En la segunda parte de su texto, Roger Koza lanza una pregunta que él mismo califica, acertadamente, de «incómoda, casi inapropiada: ¿una escuela de cine debe enseñar a amoldarse a ese sistema de reglas?». Los cineastas deben ser conscientes de su existencia, saber identificarlo para luego combatirlo. Sin embargo, incluso en el ámbito académico, la balanza parece decantarse hacia la nueva doctrina de las imágenes. Una tiranía gobernada por burócratas y ‹sponsors› culturales que parasitan universidades y festivales de cine; por autores que, desde su atalaya, pretenden dar lecciones sobre un “sistema” que señalan, pero nunca subvierten; por especuladores fílmicos y por creadores de contenido que prostituyen a jóvenes estudiantes desterrados a vagabundear eternamente por ‹labs› donde reducir sus ideas a productos de consumo.

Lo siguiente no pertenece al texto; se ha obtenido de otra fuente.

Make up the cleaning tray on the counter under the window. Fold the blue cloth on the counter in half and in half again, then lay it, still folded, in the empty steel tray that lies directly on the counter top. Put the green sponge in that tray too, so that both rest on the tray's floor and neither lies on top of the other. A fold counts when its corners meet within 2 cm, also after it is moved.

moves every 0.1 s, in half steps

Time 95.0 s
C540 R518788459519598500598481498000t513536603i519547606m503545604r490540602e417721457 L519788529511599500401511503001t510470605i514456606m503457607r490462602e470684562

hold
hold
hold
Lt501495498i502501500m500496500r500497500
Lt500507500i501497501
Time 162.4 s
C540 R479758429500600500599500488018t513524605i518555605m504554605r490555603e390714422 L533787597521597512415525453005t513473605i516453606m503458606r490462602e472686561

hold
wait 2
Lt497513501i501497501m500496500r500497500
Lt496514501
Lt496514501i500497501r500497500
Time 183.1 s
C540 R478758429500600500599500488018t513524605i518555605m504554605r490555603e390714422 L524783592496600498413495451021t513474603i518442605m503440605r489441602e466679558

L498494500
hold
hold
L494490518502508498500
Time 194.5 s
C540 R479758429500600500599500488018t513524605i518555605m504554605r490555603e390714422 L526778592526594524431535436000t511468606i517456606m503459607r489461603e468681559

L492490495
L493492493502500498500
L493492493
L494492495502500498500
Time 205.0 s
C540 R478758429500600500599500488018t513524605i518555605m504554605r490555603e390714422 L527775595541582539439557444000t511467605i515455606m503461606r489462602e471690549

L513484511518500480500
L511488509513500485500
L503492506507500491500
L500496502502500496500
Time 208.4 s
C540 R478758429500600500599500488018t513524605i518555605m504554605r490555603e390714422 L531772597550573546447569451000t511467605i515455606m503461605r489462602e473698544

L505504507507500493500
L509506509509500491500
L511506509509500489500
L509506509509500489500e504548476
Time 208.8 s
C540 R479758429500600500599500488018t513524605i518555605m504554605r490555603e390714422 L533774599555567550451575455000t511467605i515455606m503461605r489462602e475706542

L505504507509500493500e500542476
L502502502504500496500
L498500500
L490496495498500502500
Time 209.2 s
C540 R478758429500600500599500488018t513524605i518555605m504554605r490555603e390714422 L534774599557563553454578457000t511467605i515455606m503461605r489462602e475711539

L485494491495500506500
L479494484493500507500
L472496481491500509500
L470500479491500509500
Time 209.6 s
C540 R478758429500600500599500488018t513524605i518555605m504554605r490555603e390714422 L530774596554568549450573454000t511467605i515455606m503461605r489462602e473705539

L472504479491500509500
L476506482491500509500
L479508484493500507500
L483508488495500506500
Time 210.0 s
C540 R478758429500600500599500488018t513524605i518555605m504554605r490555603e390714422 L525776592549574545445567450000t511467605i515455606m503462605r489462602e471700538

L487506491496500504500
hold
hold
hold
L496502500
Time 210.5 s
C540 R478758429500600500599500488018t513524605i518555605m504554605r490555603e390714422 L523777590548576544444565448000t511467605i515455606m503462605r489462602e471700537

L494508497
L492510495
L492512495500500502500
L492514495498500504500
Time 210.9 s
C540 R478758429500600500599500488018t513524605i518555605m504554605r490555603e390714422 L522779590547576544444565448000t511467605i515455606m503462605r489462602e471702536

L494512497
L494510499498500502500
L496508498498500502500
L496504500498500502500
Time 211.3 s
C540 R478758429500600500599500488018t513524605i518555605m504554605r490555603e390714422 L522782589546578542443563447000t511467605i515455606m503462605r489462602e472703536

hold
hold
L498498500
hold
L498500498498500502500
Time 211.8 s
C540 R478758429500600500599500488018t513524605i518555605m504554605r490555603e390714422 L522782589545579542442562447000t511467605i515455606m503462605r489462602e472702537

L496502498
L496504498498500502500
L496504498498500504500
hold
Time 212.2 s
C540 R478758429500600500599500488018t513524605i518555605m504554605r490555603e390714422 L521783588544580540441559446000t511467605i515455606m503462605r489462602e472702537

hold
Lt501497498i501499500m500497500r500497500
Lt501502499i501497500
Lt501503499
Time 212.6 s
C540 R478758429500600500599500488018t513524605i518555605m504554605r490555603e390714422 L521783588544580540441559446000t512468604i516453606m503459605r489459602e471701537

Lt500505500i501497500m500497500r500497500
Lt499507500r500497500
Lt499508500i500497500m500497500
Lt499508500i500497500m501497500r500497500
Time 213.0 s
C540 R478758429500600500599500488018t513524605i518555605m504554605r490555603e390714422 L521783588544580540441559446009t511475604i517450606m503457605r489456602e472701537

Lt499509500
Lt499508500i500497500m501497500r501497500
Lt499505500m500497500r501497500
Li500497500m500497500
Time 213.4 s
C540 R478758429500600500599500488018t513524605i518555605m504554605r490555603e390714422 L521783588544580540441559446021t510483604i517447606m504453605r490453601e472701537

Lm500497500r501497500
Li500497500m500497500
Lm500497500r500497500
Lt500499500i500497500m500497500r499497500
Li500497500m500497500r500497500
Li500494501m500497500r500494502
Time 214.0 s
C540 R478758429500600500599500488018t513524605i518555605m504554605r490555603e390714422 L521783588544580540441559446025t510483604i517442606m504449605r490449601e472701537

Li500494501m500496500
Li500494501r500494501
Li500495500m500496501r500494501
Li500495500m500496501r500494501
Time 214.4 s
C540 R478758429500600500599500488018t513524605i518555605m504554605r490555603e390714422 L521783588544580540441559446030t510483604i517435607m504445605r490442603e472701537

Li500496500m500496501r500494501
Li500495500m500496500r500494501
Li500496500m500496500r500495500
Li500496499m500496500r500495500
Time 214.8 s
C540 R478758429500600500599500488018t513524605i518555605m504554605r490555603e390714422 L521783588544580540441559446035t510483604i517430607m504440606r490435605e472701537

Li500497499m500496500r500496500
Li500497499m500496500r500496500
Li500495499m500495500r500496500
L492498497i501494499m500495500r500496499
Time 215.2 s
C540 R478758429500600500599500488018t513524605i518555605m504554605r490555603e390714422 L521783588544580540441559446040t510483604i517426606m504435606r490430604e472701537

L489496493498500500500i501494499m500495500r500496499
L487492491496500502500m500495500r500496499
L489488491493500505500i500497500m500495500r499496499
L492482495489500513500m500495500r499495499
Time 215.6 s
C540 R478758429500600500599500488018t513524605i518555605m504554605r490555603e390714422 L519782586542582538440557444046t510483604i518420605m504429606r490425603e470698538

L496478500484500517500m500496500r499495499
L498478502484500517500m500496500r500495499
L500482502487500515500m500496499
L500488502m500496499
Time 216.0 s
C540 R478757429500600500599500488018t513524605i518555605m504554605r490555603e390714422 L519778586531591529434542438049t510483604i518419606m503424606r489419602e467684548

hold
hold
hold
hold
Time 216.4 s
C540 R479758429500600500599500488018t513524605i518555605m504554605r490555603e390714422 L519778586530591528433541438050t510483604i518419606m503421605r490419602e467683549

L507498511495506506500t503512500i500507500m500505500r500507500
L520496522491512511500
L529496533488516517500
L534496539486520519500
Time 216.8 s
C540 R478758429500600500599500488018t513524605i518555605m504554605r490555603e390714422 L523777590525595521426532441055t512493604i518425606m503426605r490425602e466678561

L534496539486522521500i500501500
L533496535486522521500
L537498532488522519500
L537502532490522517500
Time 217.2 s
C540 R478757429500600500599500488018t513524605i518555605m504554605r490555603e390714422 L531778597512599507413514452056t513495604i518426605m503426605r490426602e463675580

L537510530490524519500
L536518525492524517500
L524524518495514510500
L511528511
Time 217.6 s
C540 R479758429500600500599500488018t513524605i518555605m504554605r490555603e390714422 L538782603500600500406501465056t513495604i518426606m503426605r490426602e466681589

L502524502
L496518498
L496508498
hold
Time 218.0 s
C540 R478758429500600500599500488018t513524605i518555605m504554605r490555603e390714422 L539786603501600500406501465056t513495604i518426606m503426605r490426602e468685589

Y así, poco a poco, las universidades de cine son sometidas a este nuevo régimen, transformadas en lugares para adiestrar creadores de contenido audiovisual, relegando a una verdadera marginalización los espacios dedicados al pensamiento y la crítica cinematográfica desde la cual crear obras emancipadas del sistema internacional que regula las imágenes de nuestro tiempo. Resta la esperanza de que, desde esos márgenes, podamos hallar ese lazo «secreto, pero firme» del que nos habla Koza al final de su escrito. El que une los cineastas del futuro y aquellos que forjaron una gran tradición que, al ver películas como Bird, uno siente prácticamente extinguida.